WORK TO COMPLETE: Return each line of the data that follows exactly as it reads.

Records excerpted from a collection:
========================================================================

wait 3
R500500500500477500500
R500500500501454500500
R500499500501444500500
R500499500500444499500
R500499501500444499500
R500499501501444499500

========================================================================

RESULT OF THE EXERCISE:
wait 3
R500500500500477500500
R500500500501454500500
R500499500501444500500
R500499500500444499500
R500499501500444499500
R500499501501444499500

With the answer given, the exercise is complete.